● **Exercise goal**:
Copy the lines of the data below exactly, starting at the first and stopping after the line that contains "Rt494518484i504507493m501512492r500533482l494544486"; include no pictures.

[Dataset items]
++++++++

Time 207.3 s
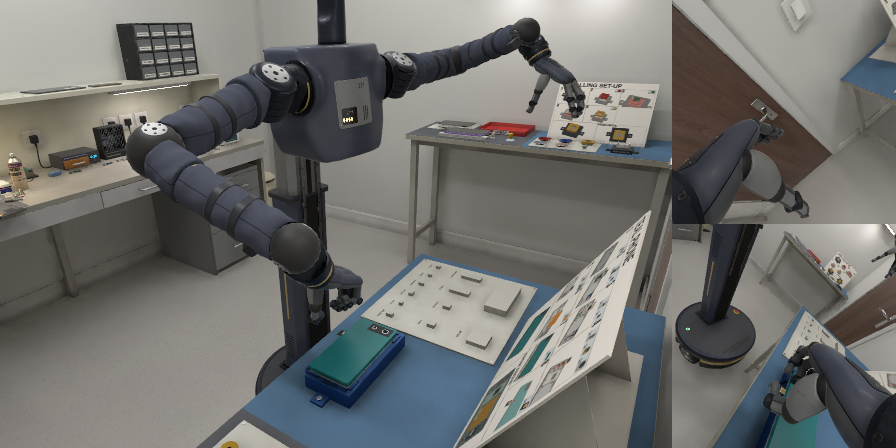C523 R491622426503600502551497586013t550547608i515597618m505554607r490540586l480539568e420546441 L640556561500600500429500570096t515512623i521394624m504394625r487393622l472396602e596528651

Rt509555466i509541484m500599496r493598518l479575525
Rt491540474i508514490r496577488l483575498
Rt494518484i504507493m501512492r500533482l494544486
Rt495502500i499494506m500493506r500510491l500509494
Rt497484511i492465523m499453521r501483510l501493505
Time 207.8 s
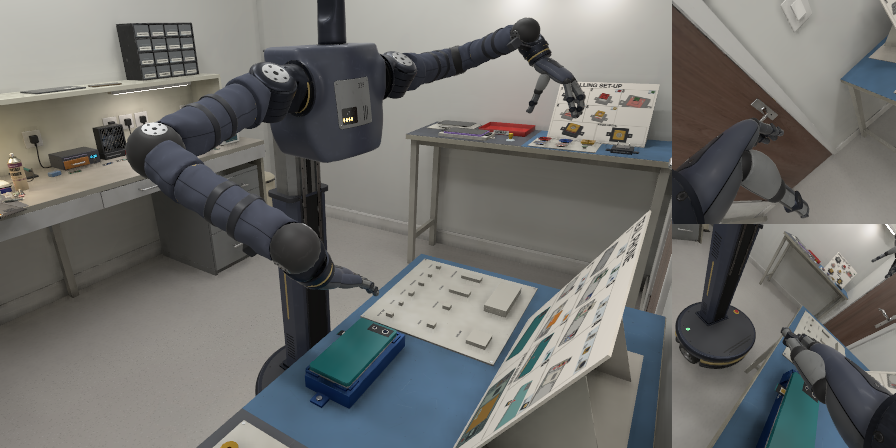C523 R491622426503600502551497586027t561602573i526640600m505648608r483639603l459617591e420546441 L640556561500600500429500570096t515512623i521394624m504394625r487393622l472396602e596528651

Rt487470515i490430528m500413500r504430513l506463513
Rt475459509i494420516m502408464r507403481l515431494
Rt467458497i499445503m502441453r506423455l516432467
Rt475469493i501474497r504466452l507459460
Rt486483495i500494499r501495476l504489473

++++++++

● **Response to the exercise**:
Time 207.3 s
C523 R491622426503600502551497586013t550547608i515597618m505554607r490540586l480539568e420546441 L640556561500600500429500570096t515512623i521394624m504394625r487393622l472396602e596528651

Rt509555466i509541484m500599496r493598518l479575525
Rt491540474i508514490r496577488l483575498
Rt494518484i504507493m501512492r500533482l494544486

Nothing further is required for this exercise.